Back in the 70s and 80s, you could study the economics of invention as if it were static. X is out there and we want to invent it, so how can we incentivize people to do the R&D? The famous tradeoff in patenting is found in the literature: if I give a patent, I generate a deadweight loss triangle from monopoly (plus the “inefficiency rectangle” if you like your firm dynamics with an evolutionary flavor), but if I don’t give a patent, no one has any reason to invest in the fixed cost of R&D. The second part of that argument weakens a bit if firms can keep their invention from being copied for a short while while they extract rents – it takes time to reverse engineer – but the basic tradeoff is still there. (What about the tradeoff between secrecy and disclosure, you may be wondering; my reading of the literature is that the requirement that patents disclose how to make an invention is essentially a meaningless restriction, since firms can choose to rely on trade secrets and since, even when they patent, firms can be obtuse enough in describing certain technical aspects of the invention that it may not be possible for competitors to imitate.)
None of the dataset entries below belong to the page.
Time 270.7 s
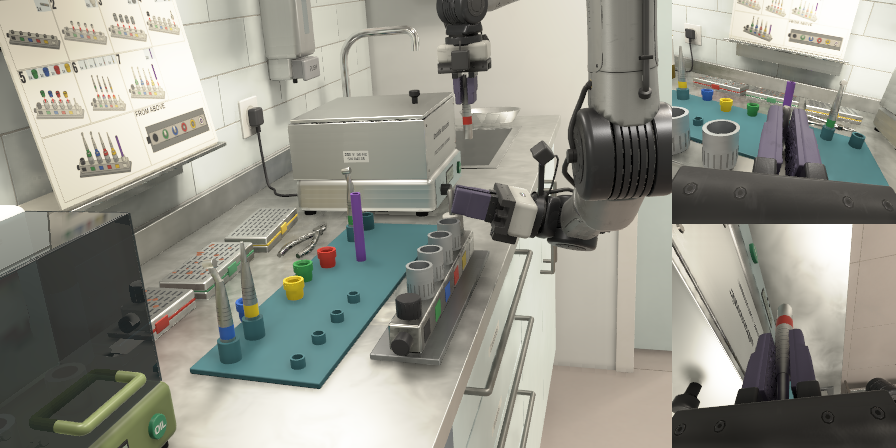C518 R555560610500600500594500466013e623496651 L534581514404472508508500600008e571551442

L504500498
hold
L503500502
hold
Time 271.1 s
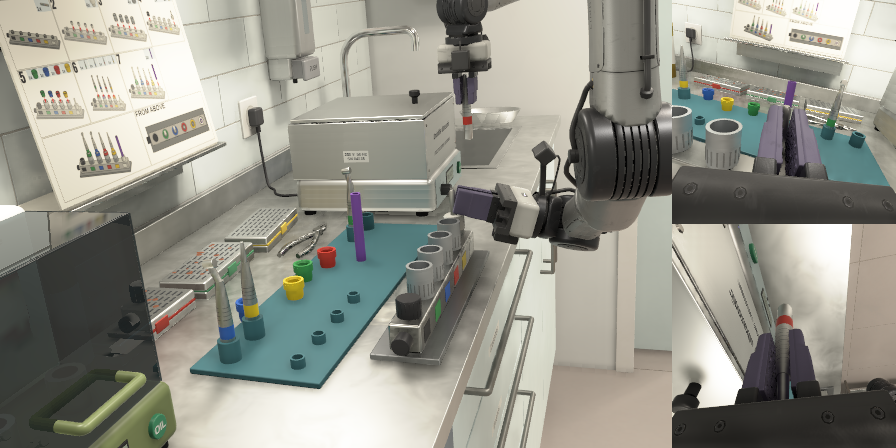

Recent work on patents, though, takes a much more dynamic attitude toward invention: “If I have seen farther, it is because I have stood…” and all that. When invention is cumulative, the relevant tradeoffs are much more subtle. For instance, if you need A to make B, and both A and B have fixed costs, then who should get the patent to B? The firm who did the R&D work on A that made it possible? The firm that actually invented B? Bessen and Maskin follow this line of reasoning to a surprising conclusion: in some industries, not only do patents decrease social welfare, but they aren’t even in the interest of any of the firms in that industry! I also like this paper as well because it’s nice evidence that (at least some) economists could care less about credentials: James Bessen is a lecturer at a law school with no formal graduate degree of any kind, while Eric Maskin is a Nobel prize-winning economic theorist at Princeton’s Institute for Advanced Study. This paper actually needs them both. Bessen has done a lot of really interesting work on innovation policy, while the result I’ll show shortly relies on some non-obvious game-theoretic reasoning about imperfect information, an area right in Maskin’s wheelhouse.
The basic model is simple. There are two firms, who can either do research for free or at cost c. If one firm does research, the next invention in a sequential line is invented with probability p. If both firms do research, the next invention is found with probability q, where p<q<2p. Each invention in the line has identical value v, drawn from a known distribution, where v represents the incremental value of each new invention. After an invention is made, any firm can imitate; after innovation, any firm can imitate costlessly, in which case each firm gets payoff sv, where s<1/2 is a "share" of the full value v. Patents make imitation impossible. The social planner, of course, would have firms always do research when it is free, and have either one or both of the firms work if they have a cost of research. The choice of zero, one or two firms working when research is not free depends on a cutoff rule on the value of each invention.
Sequential invention makes firms more likely to innovate in the absence of patents than static innovation. The reason is simple: though I am still upset that an imitator may take some of the revenue from an invention I invest in, I also know that if I don’t make that invention, the next product in the sequential line will never be possible. So I need less value from the present invention to make R&D worthwhile. And patenting can make us worse off. The problem is asymmetric information: I don’t know whether the other firm is a high cost or a low cost of R&D firm. When I invent product 1 in a line, the model assumes my patent can keep you from inventing and selling product 2. Of course, I can offer you a license. If I think you have cost 0 R&D, I will set the license equal to exactly the surplus you expect to gain from inventing the next product in a sequence. Then we’ll both work on the next product, and no matter what, I will reap all the surplus. But it may be costly for you to do R&D. In order to get you to do work on the next product, then, I would offer you a licensing fee that just lets you cover the cost of your R&D, but otherwise gives me all the surplus. It turns out that in a range of values, the firm that invents product 1 would rather just get the higher licensing fee always from the zero cost guys, meaning that it never licenses to the high cost guys, even when product values are high enough that social welfare would want to have both firms working on research, and where both firms would indeed do research if there were no patents. Ex-ante, meaning before firms have any patents yet, the firms may well prefer the world without patents to the world with patents for this reason (though, of course, once they have a patent, the firm can only be made worse off by losing it).
One final result, relevant to software and other industries: if the value of inventions is large, and if s is close to one-half (meaning that imitation is not “too” dissipating), then in both the patent and no patent case, firms are better off having a competitor who may imitate/become a licensee. Having a competitor means, basically, the industry is able to invent more quickly. Even when Lotus and Microsoft keep ripping each other off, the fact that they are both inventing new features expands the size of the market, and makes both better off than in the monopolistic world where only one firm did all the R&D.
File these results under “patents can sometimes harm” and “someone tell the law & econ guys that informational frictions matter”.
http://www.sss.ias.edu/files/papers/econpaper25.pdf (2006 Working Paper. The final version is in RAND 2009. If you have access, read the RAND and not the working papers – this paper floated around for a decade or so before publication, and some early versions have a number of mathematical mistakes.)